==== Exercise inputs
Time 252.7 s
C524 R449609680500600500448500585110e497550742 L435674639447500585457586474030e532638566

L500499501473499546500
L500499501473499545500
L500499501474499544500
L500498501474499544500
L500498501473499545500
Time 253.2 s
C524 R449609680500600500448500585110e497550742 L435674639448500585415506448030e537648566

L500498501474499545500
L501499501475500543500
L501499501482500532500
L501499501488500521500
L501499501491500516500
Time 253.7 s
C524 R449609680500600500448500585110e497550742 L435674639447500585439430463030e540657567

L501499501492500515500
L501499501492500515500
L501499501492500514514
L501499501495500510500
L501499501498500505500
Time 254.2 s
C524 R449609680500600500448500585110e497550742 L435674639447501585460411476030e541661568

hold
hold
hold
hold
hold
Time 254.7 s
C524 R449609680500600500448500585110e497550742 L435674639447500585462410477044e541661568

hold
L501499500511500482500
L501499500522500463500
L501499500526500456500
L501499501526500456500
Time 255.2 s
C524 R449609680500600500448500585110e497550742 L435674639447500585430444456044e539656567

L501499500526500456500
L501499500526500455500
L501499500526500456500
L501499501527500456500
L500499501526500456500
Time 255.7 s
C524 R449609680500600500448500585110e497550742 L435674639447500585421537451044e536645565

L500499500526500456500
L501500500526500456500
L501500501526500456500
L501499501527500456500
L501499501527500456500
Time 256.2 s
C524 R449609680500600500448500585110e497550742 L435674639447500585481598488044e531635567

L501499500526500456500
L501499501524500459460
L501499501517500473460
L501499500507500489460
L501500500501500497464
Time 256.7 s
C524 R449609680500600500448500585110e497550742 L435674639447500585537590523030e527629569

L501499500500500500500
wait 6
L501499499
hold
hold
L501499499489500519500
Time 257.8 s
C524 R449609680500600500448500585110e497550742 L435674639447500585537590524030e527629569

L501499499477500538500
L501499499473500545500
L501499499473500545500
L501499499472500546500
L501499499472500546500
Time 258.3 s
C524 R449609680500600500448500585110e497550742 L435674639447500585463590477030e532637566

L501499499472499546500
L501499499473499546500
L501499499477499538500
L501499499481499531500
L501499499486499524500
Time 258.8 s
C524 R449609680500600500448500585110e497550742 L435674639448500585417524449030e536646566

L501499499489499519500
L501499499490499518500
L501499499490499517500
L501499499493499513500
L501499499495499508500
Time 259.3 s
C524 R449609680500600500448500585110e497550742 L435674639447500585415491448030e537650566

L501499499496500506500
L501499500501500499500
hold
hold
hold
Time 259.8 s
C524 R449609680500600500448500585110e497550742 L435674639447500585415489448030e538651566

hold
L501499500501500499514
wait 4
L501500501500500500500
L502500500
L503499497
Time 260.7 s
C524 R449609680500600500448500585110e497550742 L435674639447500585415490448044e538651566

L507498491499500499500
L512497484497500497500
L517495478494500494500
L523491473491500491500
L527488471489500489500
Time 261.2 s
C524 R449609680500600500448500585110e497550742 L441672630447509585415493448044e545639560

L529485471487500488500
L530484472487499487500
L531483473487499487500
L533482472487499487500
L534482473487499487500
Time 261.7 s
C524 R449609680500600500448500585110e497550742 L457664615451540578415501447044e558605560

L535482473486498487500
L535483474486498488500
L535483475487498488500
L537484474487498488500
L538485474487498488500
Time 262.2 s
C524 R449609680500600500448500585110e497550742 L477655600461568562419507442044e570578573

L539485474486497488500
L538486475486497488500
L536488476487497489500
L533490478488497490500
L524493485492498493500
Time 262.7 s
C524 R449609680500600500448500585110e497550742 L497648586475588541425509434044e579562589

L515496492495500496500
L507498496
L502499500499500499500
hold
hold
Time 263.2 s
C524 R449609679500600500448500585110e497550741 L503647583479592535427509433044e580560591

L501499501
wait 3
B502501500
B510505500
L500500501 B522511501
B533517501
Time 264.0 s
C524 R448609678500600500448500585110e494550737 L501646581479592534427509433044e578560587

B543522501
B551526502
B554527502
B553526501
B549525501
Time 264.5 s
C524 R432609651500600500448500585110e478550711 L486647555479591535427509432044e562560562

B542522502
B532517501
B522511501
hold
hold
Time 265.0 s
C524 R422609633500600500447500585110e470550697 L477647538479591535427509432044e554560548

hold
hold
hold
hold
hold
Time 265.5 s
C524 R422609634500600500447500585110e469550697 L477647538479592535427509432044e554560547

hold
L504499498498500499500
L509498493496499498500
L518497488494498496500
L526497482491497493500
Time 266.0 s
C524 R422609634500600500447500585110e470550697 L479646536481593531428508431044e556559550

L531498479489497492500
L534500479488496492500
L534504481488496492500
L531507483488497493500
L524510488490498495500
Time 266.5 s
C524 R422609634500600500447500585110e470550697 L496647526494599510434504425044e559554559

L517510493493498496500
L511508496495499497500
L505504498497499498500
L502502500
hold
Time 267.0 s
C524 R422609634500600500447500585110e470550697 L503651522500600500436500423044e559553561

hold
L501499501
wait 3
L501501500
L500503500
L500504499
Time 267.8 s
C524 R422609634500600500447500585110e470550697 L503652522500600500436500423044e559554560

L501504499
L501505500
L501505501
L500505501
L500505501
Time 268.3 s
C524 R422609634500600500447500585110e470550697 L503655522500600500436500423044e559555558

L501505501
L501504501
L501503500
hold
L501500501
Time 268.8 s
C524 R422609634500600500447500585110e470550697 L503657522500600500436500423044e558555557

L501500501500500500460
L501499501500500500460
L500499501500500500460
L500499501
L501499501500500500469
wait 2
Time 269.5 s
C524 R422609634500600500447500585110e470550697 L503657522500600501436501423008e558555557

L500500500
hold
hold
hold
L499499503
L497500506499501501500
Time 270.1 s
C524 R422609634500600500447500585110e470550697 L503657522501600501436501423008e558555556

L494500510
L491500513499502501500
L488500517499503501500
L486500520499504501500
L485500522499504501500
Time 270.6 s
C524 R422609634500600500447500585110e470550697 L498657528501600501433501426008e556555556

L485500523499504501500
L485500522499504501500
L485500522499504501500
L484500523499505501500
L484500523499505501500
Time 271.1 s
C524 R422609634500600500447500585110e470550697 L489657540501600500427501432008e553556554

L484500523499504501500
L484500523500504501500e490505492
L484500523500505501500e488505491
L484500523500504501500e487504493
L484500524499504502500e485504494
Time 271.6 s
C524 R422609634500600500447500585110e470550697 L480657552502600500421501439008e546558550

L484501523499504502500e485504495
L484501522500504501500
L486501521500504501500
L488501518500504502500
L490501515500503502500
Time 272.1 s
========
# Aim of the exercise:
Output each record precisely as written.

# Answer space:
Time 252.7 s
C524 R449609680500600500448500585110e497550742 L435674639447500585457586474030e532638566

L500499501473499546500
L500499501473499545500
L500499501474499544500
L500498501474499544500
L500498501473499545500
Time 253.2 s
C524 R449609680500600500448500585110e497550742 L435674639448500585415506448030e537648566

L500498501474499545500
L501499501475500543500
L501499501482500532500
L501499501488500521500
L501499501491500516500
Time 253.7 s
C524 R449609680500600500448500585110e497550742 L435674639447500585439430463030e540657567

L501499501492500515500
L501499501492500515500
L501499501492500514514
L501499501495500510500
L501499501498500505500
Time 254.2 s
C524 R449609680500600500448500585110e497550742 L435674639447501585460411476030e541661568

hold
hold
hold
hold
hold
Time 254.7 s
C524 R449609680500600500448500585110e497550742 L435674639447500585462410477044e541661568

hold
L501499500511500482500
L501499500522500463500
L501499500526500456500
L501499501526500456500
Time 255.2 s
C524 R449609680500600500448500585110e497550742 L435674639447500585430444456044e539656567

L501499500526500456500
L501499500526500455500
L501499500526500456500
L501499501527500456500
L500499501526500456500
Time 255.7 s
C524 R449609680500600500448500585110e497550742 L435674639447500585421537451044e536645565

L500499500526500456500
L501500500526500456500
L501500501526500456500
L501499501527500456500
L501499501527500456500
Time 256.2 s
C524 R449609680500600500448500585110e497550742 L435674639447500585481598488044e531635567

L501499500526500456500
L501499501524500459460
L501499501517500473460
L501499500507500489460
L501500500501500497464
Time 256.7 s
C524 R449609680500600500448500585110e497550742 L435674639447500585537590523030e527629569

L501499500500500500500
wait 6
L501499499
hold
hold
L501499499489500519500
Time 257.8 s
C524 R449609680500600500448500585110e497550742 L435674639447500585537590524030e527629569

L501499499477500538500
L501499499473500545500
L501499499473500545500
L501499499472500546500
L501499499472500546500
Time 258.3 s
C524 R449609680500600500448500585110e497550742 L435674639447500585463590477030e532637566

L501499499472499546500
L501499499473499546500
L501499499477499538500
L501499499481499531500
L501499499486499524500
Time 258.8 s
C524 R449609680500600500448500585110e497550742 L435674639448500585417524449030e536646566

L501499499489499519500
L501499499490499518500
L501499499490499517500
L501499499493499513500
L501499499495499508500
Time 259.3 s
C524 R449609680500600500448500585110e497550742 L435674639447500585415491448030e537650566

L501499499496500506500
L501499500501500499500
hold
hold
hold
Time 259.8 s
C524 R449609680500600500448500585110e497550742 L435674639447500585415489448030e538651566

hold
L501499500501500499514
wait 4
L501500501500500500500
L502500500
L503499497
Time 260.7 s
C524 R449609680500600500448500585110e497550742 L435674639447500585415490448044e538651566

L507498491499500499500
L512497484497500497500
L517495478494500494500
L523491473491500491500
L527488471489500489500
Time 261.2 s
C524 R449609680500600500448500585110e497550742 L441672630447509585415493448044e545639560

L529485471487500488500
L530484472487499487500
L531483473487499487500
L533482472487499487500
L534482473487499487500
Time 261.7 s
C524 R449609680500600500448500585110e497550742 L457664615451540578415501447044e558605560

L535482473486498487500
L535483474486498488500
L535483475487498488500
L537484474487498488500
L538485474487498488500
Time 262.2 s
C524 R449609680500600500448500585110e497550742 L477655600461568562419507442044e570578573

L539485474486497488500
L538486475486497488500
L536488476487497489500
L533490478488497490500
L524493485492498493500
Time 262.7 s
C524 R449609680500600500448500585110e497550742 L497648586475588541425509434044e579562589

L515496492495500496500
L507498496
L502499500499500499500
hold
hold
Time 263.2 s
C524 R449609679500600500448500585110e497550741 L503647583479592535427509433044e580560591

L501499501
wait 3
B502501500
B510505500
L500500501 B522511501
B533517501
Time 264.0 s
C524 R448609678500600500448500585110e494550737 L501646581479592534427509433044e578560587

B543522501
B551526502
B554527502
B553526501
B549525501
Time 264.5 s
C524 R432609651500600500448500585110e478550711 L486647555479591535427509432044e562560562

B542522502
B532517501
B522511501
hold
hold
Time 265.0 s
C524 R422609633500600500447500585110e470550697 L477647538479591535427509432044e554560548

hold
hold
hold
hold
hold
Time 265.5 s
C524 R422609634500600500447500585110e469550697 L477647538479592535427509432044e554560547

hold
L504499498498500499500
L509498493496499498500
L518497488494498496500
L526497482491497493500
Time 266.0 s
C524 R422609634500600500447500585110e470550697 L479646536481593531428508431044e556559550

L531498479489497492500
L534500479488496492500
L534504481488496492500
L531507483488497493500
L524510488490498495500
Time 266.5 s
C524 R422609634500600500447500585110e470550697 L496647526494599510434504425044e559554559

L517510493493498496500
L511508496495499497500
L505504498497499498500
L502502500
hold
Time 267.0 s
C524 R422609634500600500447500585110e470550697 L503651522500600500436500423044e559553561

hold
L501499501
wait 3
L501501500
L500503500
L500504499
Time 267.8 s
C524 R422609634500600500447500585110e470550697 L503652522500600500436500423044e559554560

L501504499
L501505500
L501505501
L500505501
L500505501
Time 268.3 s
C524 R422609634500600500447500585110e470550697 L503655522500600500436500423044e559555558

L501505501
L501504501
L501503500
hold
L501500501
Time 268.8 s
C524 R422609634500600500447500585110e470550697 L503657522500600500436500423044e558555557

L501500501500500500460
L501499501500500500460
L500499501500500500460
L500499501
L501499501500500500469
wait 2
Time 269.5 s
C524 R422609634500600500447500585110e470550697 L503657522500600501436501423008e558555557

L500500500
hold
hold
hold
L499499503
L497500506499501501500
Time 270.1 s
C524 R422609634500600500447500585110e470550697 L503657522501600501436501423008e558555556

L494500510
L491500513499502501500
L488500517499503501500
L486500520499504501500
L485500522499504501500
Time 270.6 s
C524 R422609634500600500447500585110e470550697 L498657528501600501433501426008e556555556

L485500523499504501500
L485500522499504501500
L485500522499504501500
L484500523499505501500
L484500523499505501500
Time 271.1 s
C524 R422609634500600500447500585110e470550697 L489657540501600500427501432008e553556554

L484500523499504501500
L484500523500504501500e490505492
L484500523500505501500e488505491
L484500523500504501500e487504493
L484500524499504502500e485504494
Time 271.6 s
C524 R422609634500600500447500585110e470550697 L480657552502600500421501439008e546558550

L484501523499504502500e485504495
L484501522500504501500
L486501521500504501500
L488501518500504502500
L490501515500503502500
Time 272.1 s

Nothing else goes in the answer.